|Publication number||US20010050344 A1|
|Application number||US 09/870,765|
|Publication date||Dec 13, 2001|
|Filing date||May 31, 2001|
|Priority date||May 31, 2000|
|Also published as||DE60123151D1, DE60123151T2, EP1139011A1, EP1139011B1, US6897459|
|Publication number||09870765, 870765, US 2001/0050344 A1, US 2001/050344 A1, US 20010050344 A1, US 20010050344A1, US 2001050344 A1, US 2001050344A1, US-A1-20010050344, US-A1-2001050344, US2001/0050344A1, US2001/050344A1, US20010050344 A1, US20010050344A1, US2001050344 A1, US2001050344A1|
|Original Assignee||Pierre Albou|
|Export Citation||BiBTeX, EndNote, RefMan|
|Patent Citations (3), Referenced by (16), Classifications (17), Legal Events (3)|
|External Links: USPTO, USPTO Assignment, Espacenet|
 The present invention relates to light units for motor vehicles of the type including a filter which is opaque to visible radiation but transparent to infrared radiation.

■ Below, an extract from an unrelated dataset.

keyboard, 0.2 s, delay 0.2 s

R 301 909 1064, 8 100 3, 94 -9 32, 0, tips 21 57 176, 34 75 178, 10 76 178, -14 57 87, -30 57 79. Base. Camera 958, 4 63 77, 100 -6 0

The term “light unit” is to be understood to mean a headlight or other device for providing illumination.
 Such light units are known which are in addition arranged to enable the filter to be displaced between an active position and a retracted position. The front face of these light units has a large surface area, which is a disadvantage.
 The object of the present invention is to mitigate this disadvantage, that is to say to propose a light unit with a movable infrared filter, but which also has a reduced front surface area.
 According to the invention, a light unit for a motor vehicle comprising a light source, a reflector with two focal regions and a lens, the light source being placed in one of the two focal regions so as to produce a pool of reflected light in the other focal region, and the lens being arranged to convert this pool of light into a beam projected on the road, is characterised in that the light unit comprises, between the reflector and lens, a filter which is opaque to visible light and transparent to infrared radiation, the filter being movable between a position spaced away from the light passing from the reflector to the lens, and a position in which a substantial part of the light passing from the reflector to the lens goes through the filter.
 According to various preferred but optional features of the invention, which may be taken individually or in any technically possible combination:
 the light unit includes a member for holding the filter, which is adapted to deform under the effect of thermal deformation of the filter;
 the light source is placed in the internal focal region of the reflector, and in that the filter is placed downstream of the pool of reflected light;
 the filter holding means are arranged to permit displacement of the filter to a position in which it is substantially in a shadow zone corresponding to the optical image of a lamp hole in the reflector;
 the light unit includes a filter holding means for carrying the filter, the filter holding means being arranged to allow displacement of the filter to a position in which it extends, by its surface, along an edge of the light flux;
 such a filter holding means is provided and consists of means for rotating the filter;
 the filter rotating means comprise a pivot having an axis situated downstream of the active position of the filter in the direction of propagation of the light;
 the filter has in its active position a location and an extent which are so chosen that the filter allows some light radiation to pass from the reflector to the lens without passing through the filter;
 the lens defines zones which are arranged to disorganize a light flux, the said zones being located in the path of rays passing from the reflector to the lens without passing through the filter;
 the said disorganizing zones are annular regions on the lens.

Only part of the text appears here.